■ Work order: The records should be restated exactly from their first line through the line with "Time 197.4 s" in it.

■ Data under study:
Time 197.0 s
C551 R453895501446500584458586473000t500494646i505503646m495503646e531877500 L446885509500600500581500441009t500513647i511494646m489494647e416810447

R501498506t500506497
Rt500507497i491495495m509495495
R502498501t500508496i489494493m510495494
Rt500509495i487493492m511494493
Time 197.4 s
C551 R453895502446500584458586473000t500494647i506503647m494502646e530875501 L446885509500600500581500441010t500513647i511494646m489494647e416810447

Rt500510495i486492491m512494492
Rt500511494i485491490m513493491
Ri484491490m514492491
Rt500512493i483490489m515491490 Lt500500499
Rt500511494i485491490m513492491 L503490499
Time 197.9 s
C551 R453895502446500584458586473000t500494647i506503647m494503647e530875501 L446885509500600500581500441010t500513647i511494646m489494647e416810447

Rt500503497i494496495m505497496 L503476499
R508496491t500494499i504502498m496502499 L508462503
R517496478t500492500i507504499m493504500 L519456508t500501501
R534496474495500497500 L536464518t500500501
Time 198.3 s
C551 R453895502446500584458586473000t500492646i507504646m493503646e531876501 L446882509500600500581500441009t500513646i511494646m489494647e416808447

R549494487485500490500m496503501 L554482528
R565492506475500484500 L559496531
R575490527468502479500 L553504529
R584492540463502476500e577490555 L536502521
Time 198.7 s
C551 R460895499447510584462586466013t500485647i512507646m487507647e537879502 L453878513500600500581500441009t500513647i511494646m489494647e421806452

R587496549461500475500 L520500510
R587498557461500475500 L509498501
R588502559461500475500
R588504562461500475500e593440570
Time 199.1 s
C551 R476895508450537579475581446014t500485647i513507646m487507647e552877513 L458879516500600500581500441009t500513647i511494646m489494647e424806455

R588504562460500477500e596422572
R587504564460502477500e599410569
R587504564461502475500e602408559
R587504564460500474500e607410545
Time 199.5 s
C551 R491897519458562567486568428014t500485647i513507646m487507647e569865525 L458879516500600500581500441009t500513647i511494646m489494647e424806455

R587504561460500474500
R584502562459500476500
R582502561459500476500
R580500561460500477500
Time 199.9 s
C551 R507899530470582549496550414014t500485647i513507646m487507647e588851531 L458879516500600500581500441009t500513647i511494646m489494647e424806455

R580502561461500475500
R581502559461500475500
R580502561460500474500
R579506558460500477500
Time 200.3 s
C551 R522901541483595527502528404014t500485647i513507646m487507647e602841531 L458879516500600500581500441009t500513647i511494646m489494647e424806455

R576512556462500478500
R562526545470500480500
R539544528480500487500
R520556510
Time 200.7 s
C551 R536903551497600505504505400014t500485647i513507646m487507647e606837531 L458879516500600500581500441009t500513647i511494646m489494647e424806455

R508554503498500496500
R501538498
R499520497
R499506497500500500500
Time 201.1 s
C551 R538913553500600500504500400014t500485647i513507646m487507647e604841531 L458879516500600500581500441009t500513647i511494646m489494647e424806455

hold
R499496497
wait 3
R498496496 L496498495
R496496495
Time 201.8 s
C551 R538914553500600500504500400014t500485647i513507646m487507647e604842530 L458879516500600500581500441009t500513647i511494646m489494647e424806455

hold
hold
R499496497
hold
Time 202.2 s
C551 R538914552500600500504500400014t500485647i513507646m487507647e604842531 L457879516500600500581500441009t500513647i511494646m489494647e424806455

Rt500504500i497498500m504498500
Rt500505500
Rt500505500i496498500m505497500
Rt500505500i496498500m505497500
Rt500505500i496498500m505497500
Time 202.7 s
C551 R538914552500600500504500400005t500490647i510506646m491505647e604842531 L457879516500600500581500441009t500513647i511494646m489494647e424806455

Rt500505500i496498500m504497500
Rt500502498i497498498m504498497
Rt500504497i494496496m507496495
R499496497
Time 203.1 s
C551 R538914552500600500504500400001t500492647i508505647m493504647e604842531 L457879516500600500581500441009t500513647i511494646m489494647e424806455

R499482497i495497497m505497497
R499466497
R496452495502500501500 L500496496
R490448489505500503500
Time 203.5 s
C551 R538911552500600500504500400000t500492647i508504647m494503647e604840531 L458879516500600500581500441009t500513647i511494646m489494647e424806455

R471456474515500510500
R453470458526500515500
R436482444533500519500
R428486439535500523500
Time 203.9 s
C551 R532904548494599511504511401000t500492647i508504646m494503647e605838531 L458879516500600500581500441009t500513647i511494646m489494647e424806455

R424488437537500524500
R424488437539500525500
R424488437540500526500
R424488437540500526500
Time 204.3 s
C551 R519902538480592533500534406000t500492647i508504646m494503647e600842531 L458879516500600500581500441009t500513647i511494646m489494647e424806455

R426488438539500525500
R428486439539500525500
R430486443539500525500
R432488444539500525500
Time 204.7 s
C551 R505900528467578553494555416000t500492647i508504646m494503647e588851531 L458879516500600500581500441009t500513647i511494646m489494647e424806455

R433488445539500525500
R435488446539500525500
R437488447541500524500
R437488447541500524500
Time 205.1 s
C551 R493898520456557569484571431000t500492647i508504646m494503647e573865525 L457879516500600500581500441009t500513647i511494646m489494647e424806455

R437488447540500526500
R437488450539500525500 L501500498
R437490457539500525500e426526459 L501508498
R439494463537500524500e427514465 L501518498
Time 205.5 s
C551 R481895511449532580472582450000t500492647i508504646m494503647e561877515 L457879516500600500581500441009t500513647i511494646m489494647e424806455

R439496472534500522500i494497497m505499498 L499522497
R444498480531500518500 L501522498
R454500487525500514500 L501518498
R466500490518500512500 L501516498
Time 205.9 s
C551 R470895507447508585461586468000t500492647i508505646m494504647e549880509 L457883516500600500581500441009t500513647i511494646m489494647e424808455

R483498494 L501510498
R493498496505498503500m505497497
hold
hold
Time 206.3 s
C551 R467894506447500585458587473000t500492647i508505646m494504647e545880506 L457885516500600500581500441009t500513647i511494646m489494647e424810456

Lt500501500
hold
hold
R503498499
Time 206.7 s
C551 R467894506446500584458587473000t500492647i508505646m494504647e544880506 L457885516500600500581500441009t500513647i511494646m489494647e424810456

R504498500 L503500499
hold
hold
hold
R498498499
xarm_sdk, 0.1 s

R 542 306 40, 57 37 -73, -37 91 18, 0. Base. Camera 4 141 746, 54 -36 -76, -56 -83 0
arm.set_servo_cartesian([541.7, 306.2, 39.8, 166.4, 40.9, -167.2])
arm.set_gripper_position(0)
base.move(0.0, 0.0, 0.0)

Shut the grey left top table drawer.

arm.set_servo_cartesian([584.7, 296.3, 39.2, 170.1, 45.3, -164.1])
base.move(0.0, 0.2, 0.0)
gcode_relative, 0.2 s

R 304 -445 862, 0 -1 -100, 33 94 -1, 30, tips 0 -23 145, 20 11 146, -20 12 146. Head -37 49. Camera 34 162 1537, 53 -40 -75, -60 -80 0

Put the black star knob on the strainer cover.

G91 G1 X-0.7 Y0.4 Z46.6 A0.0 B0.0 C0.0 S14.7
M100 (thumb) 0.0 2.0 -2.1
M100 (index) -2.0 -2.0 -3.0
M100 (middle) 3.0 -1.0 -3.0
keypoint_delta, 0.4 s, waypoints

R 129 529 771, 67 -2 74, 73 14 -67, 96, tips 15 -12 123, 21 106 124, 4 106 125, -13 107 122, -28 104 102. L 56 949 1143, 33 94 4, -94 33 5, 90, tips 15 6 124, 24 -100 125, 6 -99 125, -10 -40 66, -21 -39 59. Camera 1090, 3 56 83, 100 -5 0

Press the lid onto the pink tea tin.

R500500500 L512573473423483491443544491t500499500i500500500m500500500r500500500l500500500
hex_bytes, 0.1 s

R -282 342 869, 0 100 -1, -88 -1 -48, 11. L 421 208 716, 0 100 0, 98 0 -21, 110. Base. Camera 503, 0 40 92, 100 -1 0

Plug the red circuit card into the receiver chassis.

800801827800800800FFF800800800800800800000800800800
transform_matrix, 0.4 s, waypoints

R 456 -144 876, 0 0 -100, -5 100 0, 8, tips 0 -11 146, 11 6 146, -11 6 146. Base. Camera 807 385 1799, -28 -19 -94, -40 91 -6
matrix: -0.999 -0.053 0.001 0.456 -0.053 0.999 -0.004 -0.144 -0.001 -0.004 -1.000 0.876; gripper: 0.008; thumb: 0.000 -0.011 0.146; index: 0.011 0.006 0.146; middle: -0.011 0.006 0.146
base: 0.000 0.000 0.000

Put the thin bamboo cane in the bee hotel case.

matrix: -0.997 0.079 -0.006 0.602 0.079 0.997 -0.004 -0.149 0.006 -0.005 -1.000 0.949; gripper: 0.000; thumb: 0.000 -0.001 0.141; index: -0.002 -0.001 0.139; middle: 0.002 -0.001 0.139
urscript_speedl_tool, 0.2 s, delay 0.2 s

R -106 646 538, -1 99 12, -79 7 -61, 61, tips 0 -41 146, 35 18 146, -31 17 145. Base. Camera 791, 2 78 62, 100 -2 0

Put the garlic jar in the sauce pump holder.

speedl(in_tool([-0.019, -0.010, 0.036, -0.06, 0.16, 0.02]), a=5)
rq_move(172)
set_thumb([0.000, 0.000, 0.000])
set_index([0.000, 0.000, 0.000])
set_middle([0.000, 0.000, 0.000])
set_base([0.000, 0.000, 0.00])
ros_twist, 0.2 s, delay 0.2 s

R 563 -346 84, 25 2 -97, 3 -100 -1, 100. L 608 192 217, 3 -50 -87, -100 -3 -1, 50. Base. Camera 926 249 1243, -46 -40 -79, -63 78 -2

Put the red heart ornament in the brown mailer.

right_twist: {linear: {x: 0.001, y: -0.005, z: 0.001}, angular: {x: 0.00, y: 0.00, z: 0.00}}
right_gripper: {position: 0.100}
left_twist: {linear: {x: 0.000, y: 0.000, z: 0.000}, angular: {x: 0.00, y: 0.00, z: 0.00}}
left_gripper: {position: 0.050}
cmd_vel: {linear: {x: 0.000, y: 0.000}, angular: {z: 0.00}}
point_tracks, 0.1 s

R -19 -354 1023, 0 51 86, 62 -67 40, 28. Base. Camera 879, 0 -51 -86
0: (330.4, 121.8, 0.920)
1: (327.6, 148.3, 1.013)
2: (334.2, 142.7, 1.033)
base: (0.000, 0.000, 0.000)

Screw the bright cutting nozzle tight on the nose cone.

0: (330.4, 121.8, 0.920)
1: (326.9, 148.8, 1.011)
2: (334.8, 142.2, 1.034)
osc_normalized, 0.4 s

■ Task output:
Time 197.0 s
C551 R453895501446500584458586473000t500494646i505503646m495503646e531877500 L446885509500600500581500441009t500513647i511494646m489494647e416810447

R501498506t500506497
Rt500507497i491495495m509495495
R502498501t500508496i489494493m510495494
Rt500509495i487493492m511494493
Time 197.4 s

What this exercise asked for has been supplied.